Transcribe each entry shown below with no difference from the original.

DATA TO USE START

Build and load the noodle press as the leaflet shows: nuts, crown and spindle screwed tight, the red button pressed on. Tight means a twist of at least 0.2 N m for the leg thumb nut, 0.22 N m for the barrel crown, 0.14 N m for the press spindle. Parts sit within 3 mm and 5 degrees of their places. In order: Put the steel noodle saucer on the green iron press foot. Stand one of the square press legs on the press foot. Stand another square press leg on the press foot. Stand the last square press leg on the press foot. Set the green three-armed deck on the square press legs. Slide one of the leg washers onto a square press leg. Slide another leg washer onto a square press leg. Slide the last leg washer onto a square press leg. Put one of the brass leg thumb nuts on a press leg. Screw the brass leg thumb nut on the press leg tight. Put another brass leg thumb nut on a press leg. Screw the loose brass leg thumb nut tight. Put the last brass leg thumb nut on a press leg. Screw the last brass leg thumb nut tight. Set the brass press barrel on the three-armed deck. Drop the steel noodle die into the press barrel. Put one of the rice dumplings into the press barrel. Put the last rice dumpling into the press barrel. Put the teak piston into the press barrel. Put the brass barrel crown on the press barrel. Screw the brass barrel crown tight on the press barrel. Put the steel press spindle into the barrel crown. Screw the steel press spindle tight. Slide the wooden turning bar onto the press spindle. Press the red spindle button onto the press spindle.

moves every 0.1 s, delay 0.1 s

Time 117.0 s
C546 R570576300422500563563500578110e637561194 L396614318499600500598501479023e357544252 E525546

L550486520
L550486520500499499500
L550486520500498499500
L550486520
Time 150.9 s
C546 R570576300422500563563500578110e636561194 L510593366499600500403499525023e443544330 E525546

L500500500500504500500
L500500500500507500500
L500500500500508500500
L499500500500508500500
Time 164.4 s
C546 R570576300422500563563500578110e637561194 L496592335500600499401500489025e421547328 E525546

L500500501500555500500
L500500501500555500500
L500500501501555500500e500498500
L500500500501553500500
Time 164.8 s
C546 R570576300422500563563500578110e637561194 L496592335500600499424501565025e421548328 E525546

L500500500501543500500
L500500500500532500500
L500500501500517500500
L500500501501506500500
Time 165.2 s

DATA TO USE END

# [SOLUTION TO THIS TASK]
Build and load the noodle press as the leaflet shows: nuts, crown and spindle screwed tight, the red button pressed on. Tight means a twist of at least 0.2 N m for the leg thumb nut, 0.22 N m for the barrel crown, 0.14 N m for the press spindle. Parts sit within 3 mm and 5 degrees of their places. In order: Put the steel noodle saucer on the green iron press foot. Stand one of the square press legs on the press foot. Stand another square press leg on the press foot. Stand the last square press leg on the press foot. Set the green three-armed deck on the square press legs. Slide one of the leg washers onto a square press leg. Slide another leg washer onto a square press leg. Slide the last leg washer onto a square press leg. Put one of the brass leg thumb nuts on a press leg. Screw the brass leg thumb nut on the press leg tight. Put another brass leg thumb nut on a press leg. Screw the loose brass leg thumb nut tight. Put the last brass leg thumb nut on a press leg. Screw the last brass leg thumb nut tight. Set the brass press barrel on the three-armed deck. Drop the steel noodle die into the press barrel. Put one of the rice dumplings into the press barrel. Put the last rice dumpling into the press barrel. Put the teak piston into the press barrel. Put the brass barrel crown on the press barrel. Screw the brass barrel crown tight on the press barrel. Put the steel press spindle into the barrel crown. Screw the steel press spindle tight. Slide the wooden turning bar onto the press spindle. Press the red spindle button onto the press spindle.

moves every 0.1 s, delay 0.1 s

Time 117.0 s
C546 R570576300422500563563500578110e637561194 L396614318499600500598501479023e357544252 E525546

L550486520
L550486520500499499500
L550486520500498499500
L550486520
Time 150.9 s
C546 R570576300422500563563500578110e636561194 L510593366499600500403499525023e443544330 E525546

L500500500500504500500
L500500500500507500500
L500500500500508500500
L499500500500508500500
Time 164.4 s
C546 R570576300422500563563500578110e637561194 L496592335500600499401500489025e421547328 E525546

L500500501500555500500
L500500501500555500500
L500500501501555500500e500498500
L500500500501553500500
Time 164.8 s
C546 R570576300422500563563500578110e637561194 L496592335500600499424501565025e421548328 E525546

L500500500501543500500
L500500500500532500500
L500500501500517500500
L500500501501506500500
Time 165.2 s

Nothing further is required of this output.